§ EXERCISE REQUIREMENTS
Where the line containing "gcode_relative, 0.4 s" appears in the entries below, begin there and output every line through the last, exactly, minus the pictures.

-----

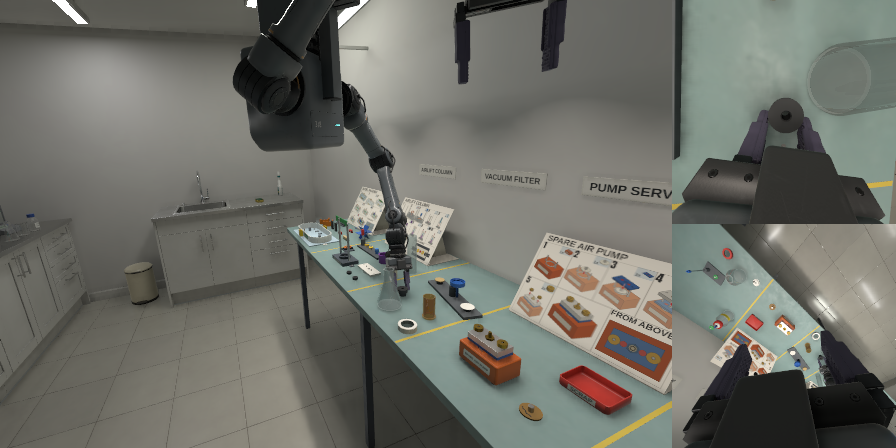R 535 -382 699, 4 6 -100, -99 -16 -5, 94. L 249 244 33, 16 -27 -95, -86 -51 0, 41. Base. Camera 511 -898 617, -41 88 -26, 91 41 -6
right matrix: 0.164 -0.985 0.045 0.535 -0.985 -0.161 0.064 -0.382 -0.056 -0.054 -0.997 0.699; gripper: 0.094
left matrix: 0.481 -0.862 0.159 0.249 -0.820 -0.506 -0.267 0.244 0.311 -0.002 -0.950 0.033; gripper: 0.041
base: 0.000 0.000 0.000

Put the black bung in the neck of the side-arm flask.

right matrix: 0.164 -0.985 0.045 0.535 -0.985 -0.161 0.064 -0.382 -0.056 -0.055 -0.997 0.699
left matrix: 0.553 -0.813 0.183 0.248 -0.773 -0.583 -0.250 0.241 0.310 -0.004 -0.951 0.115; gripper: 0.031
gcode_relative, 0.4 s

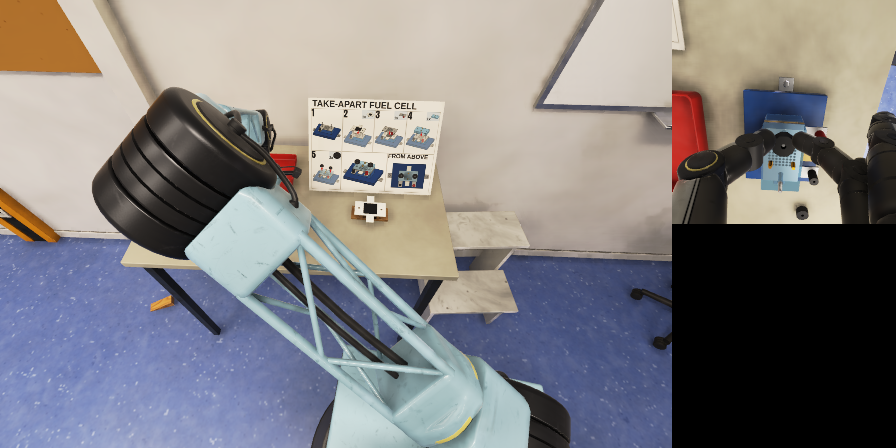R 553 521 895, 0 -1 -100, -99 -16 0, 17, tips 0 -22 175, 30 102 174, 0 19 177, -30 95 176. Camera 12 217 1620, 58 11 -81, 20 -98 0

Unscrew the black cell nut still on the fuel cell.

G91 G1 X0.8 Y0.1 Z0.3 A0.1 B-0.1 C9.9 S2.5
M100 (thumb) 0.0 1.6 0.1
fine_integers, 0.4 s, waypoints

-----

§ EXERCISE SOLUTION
gcode_relative, 0.4 s

R 553 521 895, 0 -1 -100, -99 -16 0, 17, tips 0 -22 175, 30 102 174, 0 19 177, -30 95 176. Camera 12 217 1620, 58 11 -81, 20 -98 0

Unscrew the black cell nut still on the fuel cell.

G91 G1 X0.8 Y0.1 Z0.3 A0.1 B-0.1 C9.9 S2.5
M100 (thumb) 0.0 1.6 0.1
fine_integers, 0.4 s, waypoints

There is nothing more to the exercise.